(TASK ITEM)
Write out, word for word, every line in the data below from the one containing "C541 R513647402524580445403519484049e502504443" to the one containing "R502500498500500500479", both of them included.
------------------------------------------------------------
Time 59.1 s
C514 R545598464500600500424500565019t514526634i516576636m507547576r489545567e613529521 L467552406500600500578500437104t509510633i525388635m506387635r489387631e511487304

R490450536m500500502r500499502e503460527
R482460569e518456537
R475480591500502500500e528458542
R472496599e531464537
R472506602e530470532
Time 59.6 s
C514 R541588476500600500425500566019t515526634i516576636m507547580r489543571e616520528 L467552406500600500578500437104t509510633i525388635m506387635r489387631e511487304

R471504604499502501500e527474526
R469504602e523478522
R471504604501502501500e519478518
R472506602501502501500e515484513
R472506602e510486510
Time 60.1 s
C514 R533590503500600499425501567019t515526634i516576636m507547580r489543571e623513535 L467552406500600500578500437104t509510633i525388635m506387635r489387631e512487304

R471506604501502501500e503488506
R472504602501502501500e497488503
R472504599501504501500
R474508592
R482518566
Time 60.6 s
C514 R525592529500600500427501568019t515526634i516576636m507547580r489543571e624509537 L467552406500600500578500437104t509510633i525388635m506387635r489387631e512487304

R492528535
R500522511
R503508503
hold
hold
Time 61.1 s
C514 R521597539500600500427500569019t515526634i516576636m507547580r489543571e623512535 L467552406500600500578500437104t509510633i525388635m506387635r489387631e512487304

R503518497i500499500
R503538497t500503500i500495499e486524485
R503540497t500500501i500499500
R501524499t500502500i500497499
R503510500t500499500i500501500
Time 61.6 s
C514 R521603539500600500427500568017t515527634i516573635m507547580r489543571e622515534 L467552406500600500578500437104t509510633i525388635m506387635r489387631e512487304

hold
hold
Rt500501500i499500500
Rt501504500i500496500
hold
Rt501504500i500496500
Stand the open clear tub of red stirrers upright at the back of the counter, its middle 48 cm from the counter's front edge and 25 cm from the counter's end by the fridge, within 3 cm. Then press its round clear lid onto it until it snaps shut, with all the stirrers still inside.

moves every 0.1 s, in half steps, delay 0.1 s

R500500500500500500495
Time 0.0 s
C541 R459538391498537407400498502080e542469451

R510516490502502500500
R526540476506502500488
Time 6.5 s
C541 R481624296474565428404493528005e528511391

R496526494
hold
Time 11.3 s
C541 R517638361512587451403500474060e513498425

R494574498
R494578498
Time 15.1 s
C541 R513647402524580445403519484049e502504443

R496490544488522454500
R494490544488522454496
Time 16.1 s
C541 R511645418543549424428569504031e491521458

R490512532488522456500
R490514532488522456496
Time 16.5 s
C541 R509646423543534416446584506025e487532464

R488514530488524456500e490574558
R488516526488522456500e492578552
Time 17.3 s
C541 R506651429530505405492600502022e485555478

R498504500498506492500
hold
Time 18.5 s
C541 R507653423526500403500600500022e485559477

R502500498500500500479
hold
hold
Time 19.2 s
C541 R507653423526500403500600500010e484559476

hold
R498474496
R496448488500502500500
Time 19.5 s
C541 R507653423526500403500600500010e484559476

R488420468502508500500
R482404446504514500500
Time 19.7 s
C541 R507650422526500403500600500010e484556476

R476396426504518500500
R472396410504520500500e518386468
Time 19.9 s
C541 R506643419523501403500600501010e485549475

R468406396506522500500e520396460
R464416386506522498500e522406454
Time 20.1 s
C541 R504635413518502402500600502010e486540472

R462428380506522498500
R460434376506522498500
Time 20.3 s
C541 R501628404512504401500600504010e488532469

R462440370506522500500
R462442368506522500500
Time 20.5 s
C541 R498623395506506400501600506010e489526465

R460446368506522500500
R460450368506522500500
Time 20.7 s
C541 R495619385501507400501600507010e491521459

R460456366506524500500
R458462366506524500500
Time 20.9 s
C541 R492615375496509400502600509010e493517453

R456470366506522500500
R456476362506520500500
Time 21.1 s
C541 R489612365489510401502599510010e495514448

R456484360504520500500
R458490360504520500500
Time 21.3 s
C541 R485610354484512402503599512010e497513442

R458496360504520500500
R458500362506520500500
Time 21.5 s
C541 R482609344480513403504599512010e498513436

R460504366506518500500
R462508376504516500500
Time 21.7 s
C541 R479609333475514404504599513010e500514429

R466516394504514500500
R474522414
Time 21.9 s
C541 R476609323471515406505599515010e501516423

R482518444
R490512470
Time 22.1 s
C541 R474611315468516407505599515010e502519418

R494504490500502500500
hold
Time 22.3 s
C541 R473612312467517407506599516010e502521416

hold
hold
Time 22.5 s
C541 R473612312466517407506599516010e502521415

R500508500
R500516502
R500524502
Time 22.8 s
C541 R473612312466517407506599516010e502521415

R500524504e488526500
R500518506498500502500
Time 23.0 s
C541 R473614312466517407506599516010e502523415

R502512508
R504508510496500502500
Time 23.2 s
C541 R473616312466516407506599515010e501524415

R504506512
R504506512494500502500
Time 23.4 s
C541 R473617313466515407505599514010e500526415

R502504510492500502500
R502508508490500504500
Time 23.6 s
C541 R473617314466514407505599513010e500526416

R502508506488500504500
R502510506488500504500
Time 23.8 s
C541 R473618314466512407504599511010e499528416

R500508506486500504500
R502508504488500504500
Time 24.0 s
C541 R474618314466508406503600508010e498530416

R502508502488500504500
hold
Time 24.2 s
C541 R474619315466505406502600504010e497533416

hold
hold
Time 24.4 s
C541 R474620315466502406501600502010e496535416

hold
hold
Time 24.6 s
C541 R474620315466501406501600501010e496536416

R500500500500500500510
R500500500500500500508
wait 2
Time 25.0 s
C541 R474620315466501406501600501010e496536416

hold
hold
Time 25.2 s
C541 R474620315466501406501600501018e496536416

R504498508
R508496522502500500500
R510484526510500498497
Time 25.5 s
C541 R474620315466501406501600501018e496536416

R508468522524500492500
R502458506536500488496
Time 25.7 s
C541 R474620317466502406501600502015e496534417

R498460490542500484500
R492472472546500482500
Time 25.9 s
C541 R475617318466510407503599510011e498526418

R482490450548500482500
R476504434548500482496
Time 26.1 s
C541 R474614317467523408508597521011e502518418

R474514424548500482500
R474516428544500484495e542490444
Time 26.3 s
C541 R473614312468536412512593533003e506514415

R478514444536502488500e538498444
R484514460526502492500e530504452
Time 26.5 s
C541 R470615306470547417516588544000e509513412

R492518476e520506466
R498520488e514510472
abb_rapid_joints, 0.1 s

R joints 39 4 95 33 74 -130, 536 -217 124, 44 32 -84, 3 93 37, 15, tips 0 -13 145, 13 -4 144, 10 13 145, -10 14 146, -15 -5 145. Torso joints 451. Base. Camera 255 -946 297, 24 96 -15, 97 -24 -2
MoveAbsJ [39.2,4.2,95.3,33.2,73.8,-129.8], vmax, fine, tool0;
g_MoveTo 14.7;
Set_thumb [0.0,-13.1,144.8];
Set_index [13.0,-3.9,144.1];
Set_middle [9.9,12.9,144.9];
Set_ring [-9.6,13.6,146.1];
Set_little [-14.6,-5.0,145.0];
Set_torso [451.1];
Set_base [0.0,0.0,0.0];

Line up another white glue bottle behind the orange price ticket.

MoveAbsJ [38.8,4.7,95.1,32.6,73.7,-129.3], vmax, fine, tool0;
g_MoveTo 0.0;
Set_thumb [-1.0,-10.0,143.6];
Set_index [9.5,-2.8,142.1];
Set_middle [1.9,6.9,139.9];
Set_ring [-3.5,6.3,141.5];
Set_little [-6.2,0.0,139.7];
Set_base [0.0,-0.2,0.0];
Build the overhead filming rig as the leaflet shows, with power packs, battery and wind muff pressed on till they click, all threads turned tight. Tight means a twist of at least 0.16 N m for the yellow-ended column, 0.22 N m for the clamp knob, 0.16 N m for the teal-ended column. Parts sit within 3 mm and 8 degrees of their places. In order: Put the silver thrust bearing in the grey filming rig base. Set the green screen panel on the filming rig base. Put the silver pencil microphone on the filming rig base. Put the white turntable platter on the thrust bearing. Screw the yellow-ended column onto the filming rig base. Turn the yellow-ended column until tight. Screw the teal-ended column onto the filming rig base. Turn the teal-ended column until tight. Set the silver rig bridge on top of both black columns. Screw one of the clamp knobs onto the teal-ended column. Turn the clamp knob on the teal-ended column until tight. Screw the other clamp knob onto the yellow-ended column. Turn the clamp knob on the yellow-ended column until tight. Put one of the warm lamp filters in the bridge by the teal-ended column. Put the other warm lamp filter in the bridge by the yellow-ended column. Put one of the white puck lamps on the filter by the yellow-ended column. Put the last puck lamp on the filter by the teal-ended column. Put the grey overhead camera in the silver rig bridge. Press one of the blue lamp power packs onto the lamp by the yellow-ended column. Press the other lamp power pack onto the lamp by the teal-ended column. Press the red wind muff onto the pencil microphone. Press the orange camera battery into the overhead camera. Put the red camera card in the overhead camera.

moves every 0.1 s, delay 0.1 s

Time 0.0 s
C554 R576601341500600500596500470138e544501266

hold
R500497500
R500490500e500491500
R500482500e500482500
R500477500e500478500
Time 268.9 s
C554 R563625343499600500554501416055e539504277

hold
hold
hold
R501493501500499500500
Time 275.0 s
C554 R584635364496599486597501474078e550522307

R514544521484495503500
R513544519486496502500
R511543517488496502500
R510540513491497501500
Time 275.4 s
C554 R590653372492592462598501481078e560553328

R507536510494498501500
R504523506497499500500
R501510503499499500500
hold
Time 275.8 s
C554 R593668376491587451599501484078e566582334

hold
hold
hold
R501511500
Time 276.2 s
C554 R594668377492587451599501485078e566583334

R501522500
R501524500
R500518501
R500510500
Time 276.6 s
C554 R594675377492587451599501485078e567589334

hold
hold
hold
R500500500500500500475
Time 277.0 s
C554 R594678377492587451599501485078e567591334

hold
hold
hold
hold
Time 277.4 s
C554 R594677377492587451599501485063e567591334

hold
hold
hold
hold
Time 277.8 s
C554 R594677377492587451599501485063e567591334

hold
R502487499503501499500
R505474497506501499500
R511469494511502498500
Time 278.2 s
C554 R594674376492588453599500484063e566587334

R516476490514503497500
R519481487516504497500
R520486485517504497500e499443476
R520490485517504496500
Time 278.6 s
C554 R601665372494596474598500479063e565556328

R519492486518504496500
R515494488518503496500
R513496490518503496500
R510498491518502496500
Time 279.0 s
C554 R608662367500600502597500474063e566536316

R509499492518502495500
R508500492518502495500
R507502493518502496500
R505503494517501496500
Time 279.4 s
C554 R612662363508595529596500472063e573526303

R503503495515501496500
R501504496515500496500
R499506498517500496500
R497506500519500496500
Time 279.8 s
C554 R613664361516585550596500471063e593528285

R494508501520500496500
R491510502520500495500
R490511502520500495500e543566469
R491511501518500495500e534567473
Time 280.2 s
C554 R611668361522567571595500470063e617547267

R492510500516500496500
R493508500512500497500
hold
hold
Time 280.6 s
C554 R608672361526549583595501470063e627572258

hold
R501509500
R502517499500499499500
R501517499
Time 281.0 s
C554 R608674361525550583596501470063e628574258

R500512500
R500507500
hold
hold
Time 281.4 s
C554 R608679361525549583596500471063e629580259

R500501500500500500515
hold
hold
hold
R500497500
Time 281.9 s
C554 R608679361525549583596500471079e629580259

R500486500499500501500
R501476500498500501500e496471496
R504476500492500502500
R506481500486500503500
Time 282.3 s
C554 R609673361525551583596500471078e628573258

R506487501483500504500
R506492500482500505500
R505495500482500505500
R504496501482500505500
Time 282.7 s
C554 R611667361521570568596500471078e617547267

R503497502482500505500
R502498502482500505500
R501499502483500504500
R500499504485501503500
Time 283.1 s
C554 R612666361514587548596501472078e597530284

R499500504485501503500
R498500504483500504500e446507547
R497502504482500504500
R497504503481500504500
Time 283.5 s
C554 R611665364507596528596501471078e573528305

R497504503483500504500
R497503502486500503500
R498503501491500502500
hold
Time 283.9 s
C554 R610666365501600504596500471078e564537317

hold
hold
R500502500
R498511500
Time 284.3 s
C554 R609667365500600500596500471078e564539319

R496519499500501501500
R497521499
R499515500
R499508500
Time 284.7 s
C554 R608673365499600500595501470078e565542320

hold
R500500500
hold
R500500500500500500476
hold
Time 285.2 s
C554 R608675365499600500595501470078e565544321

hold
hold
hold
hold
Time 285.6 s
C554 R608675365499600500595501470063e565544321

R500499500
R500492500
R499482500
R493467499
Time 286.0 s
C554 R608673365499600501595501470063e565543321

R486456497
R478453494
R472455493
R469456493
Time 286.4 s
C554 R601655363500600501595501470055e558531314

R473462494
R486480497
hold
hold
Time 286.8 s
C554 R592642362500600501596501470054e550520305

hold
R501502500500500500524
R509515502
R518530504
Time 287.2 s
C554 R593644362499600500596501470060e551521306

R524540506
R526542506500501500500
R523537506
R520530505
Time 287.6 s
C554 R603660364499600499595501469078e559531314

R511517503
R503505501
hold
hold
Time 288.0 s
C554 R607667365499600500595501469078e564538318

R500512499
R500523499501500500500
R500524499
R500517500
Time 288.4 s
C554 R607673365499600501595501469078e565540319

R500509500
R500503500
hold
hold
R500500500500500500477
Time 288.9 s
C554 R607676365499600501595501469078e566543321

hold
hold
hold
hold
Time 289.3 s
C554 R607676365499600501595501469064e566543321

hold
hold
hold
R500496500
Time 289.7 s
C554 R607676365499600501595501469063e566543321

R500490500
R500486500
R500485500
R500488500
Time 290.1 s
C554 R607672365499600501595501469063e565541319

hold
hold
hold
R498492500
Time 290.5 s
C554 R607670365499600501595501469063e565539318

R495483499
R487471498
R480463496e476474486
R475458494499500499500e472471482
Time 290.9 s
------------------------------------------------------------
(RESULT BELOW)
C541 R513647402524580445403519484049e502504443

R496490544488522454500
R494490544488522454496
Time 16.1 s
C541 R511645418543549424428569504031e491521458

R490512532488522456500
R490514532488522456496
Time 16.5 s
C541 R509646423543534416446584506025e487532464

R488514530488524456500e490574558
R488516526488522456500e492578552
Time 17.3 s
C541 R506651429530505405492600502022e485555478

R498504500498506492500
hold
Time 18.5 s
C541 R507653423526500403500600500022e485559477

R502500498500500500479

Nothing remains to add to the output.